Safer, healthier food and control of infectious diseases with clean water and sanitation are among the top U.S. public health achievements of the 20th century. Countries without these systems see higher rates of death, particularly among children. CDC’s environmental health services staff works to protect these important advancements through practice-based research, technical assistance, training, and evidence-based guidance. Following is a sample of recent success stories related to these functions:

EHS-Net. A study from an EHS-Net state contributed to a finding by the Food and Drug Administration to amend its Food Code to include a ban on the sale of undercooked ground beef in children’s menus. CDC and collaborators have completed several studies on environmental factors contributing to foodborne illness outbreaks. In addition to this research, EHS-Net created simple, easy-to-understand fact sheets to help busy environmental health and food safety professionals easily access findings and recommendations from those studies. This information can help them promote food safety and prevent outbreaks.

Training. CDC’s Environmental Health Training in Emergency Response has armed thousands of environmental health professionals with the knowledge and tools—such as shelter assessment forms—needed to effectively protect public health in the aftermath of disasters. In several instances, disasters struck shortly after students completed the training, and they were able to respond effectively by working collaboratively with local partners, conducting assessments and food safety inspections, testing drinking water supplies, and controlling disease-causing vectors.

Technical Assistance. In 2012, CDC worked with tribal communities to control Rocky Mountain spotted fever after the vectorborne disease outbreak killed 18 people. CDC helped develop and implement a reservation-wide dog collaring program to halt disease spread by dogs, the main source of exposure to disease-transmitting ticks. This and other prevention measures have dramatically reduced the risk of additional cases in reservation communities.

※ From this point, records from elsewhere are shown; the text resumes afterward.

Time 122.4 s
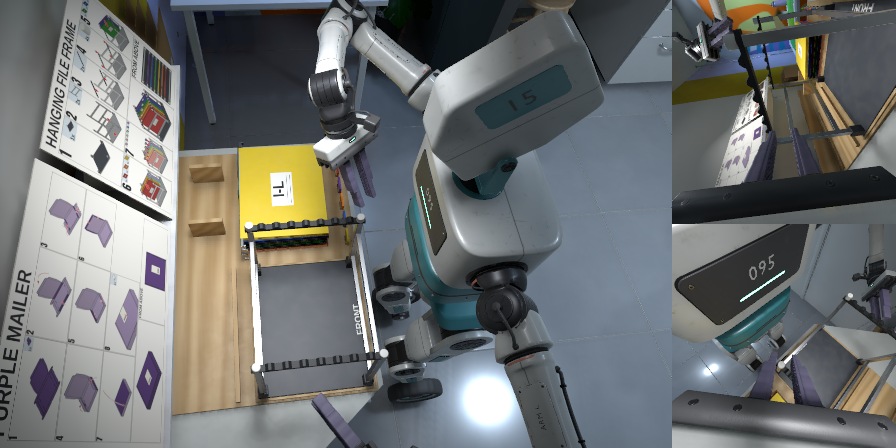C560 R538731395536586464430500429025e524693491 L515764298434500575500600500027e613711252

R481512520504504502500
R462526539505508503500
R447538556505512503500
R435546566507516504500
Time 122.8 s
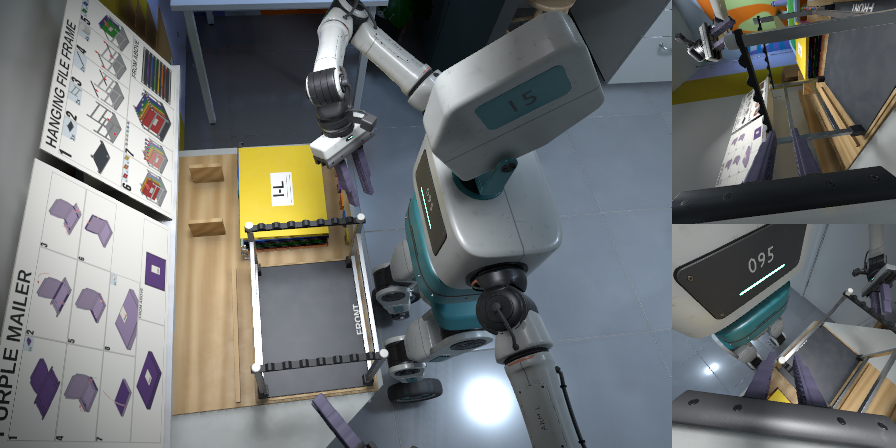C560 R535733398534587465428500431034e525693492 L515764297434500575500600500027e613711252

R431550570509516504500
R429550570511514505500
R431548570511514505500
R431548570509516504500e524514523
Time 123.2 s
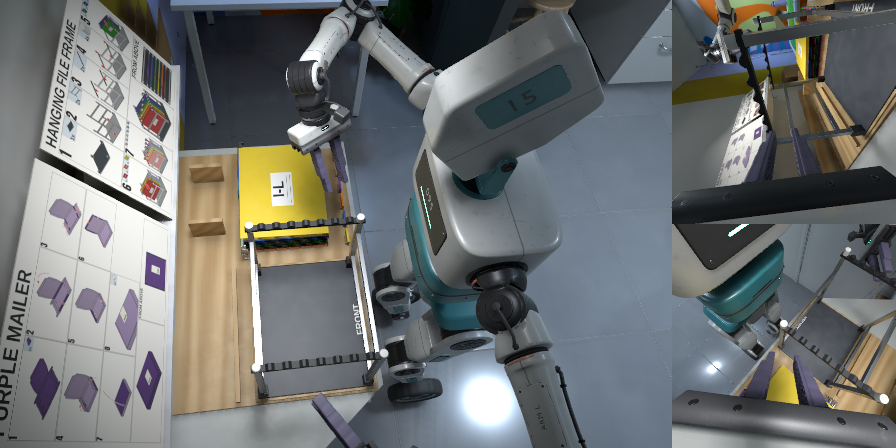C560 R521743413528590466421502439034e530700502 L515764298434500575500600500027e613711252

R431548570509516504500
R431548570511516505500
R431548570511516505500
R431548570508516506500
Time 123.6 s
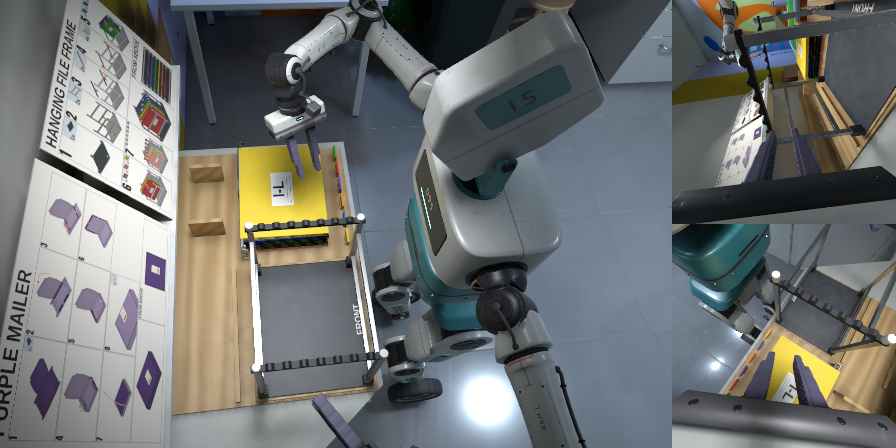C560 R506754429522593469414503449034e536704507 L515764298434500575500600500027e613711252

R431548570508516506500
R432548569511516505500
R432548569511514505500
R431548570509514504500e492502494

CDC also contributes environmental health expertise to foodborne and waterborne illness outbreaks. Examples include technical assistance in the Salmonella outbreak associated with peanut butter and in response to the 2010 cholera outbreak that followed the earthquake in Haiti.

Evidence-Based Guidance. CDC is collaborating with public health and industry experts to develop the Model Aquatic Health Code (MAHC). The MAHC would provide evidencebased standards to help state and local public health programs reduce risk for waterborne illness outbreaks and drowning, as well as chemical and other injuries at pools, waterparks, and other aquatic venues within their jurisdictions.

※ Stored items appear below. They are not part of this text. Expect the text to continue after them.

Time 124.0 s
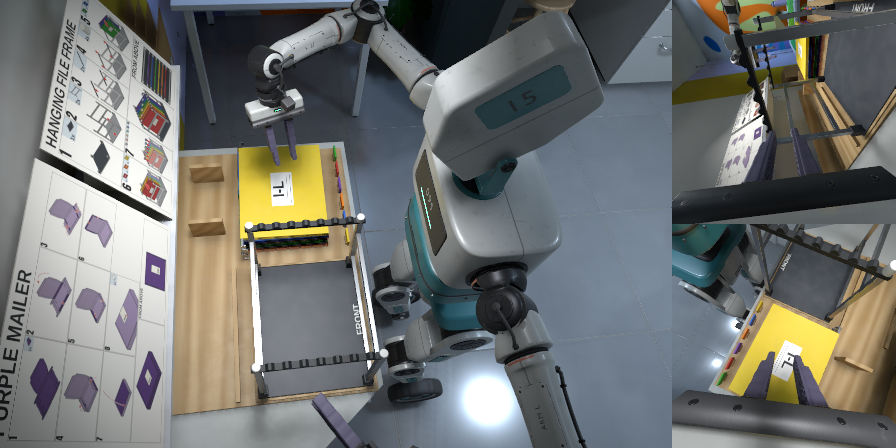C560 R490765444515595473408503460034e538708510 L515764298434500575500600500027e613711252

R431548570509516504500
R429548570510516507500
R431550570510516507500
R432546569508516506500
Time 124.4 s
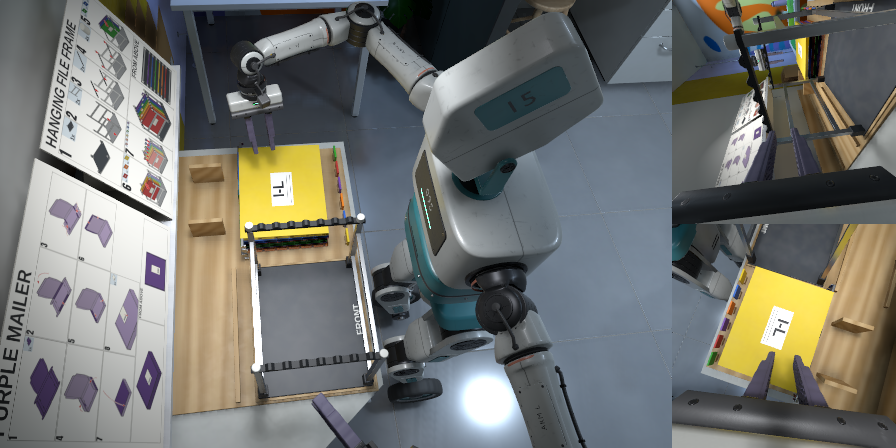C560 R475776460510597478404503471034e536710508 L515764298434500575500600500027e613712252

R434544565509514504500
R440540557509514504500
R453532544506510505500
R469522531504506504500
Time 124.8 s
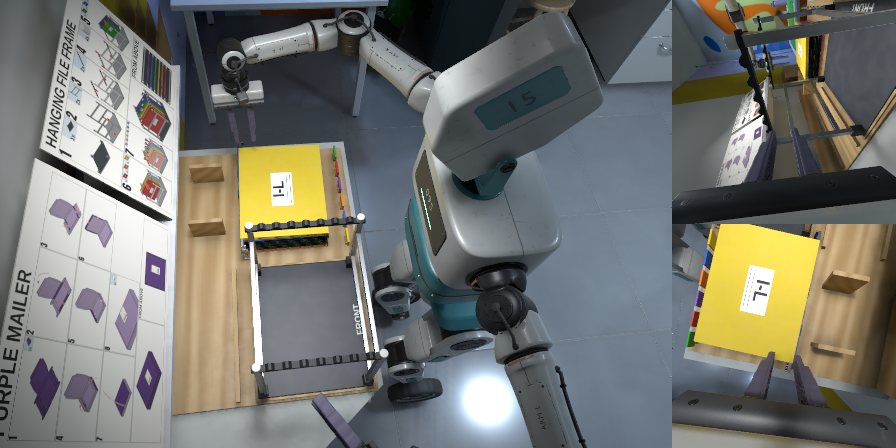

CDC also has provided environmental health expertise to organizations creating food policy. Additionally, CDC has developed tools such as a boil-water advisory toolkit and a guide for hospitals on ensuring water supply during an emergency for state, local, and tribal partners.

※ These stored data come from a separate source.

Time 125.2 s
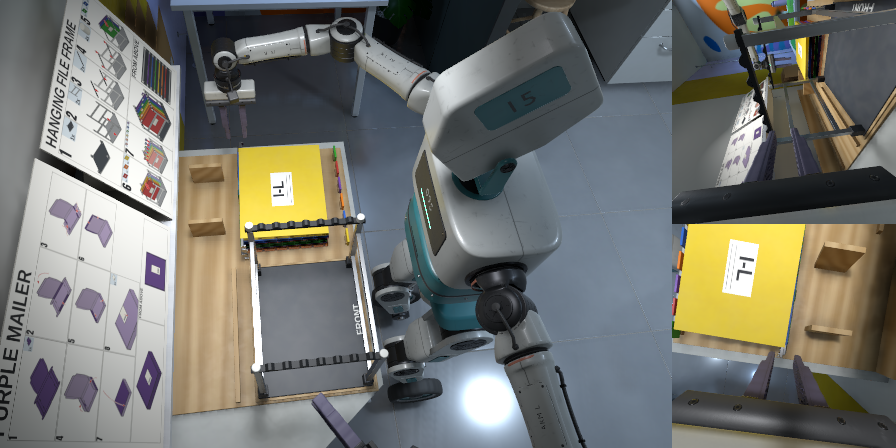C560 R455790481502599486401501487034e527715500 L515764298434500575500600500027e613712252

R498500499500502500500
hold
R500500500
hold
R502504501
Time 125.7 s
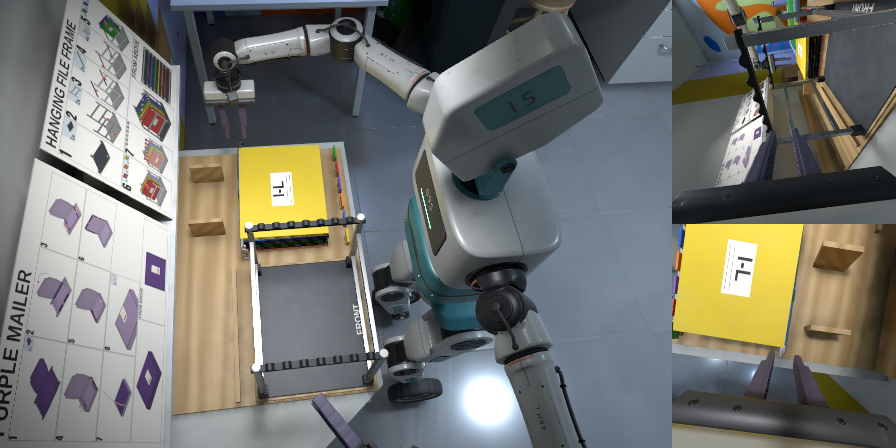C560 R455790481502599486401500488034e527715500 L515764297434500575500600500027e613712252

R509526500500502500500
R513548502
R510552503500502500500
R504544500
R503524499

Top; inspecting property, Bottom: children in swimming pool
  • Each year in the United States, foodborne illness outbreaks result in 48 million illnesses, more than 128,000 hospitalizations, and 3,000 deaths.
  • Acute foodborne illnesses also cost the United States an estimated $152 billion per year in healthcare, workplace, and other economic losses.
  • Waterborne illnesses cost the United States as much as $970 million dollars a year in hospitalization costs alone. Outbreaks of waterborne disease associated with recreational water have significantly increased over the past several decades, drowning continues to injure and claim the lives of far too many, and swimming-related emergency room visits are in the thousands each year.
  • Historically, clean drinking water systems have been responsible for reducing overall deaths in large cities by nearly one-half and child deaths by nearly twothirds. Aging drinking water and wastewater infrastructure and reduced funding for state and local disease prevention could jeopardize past advances.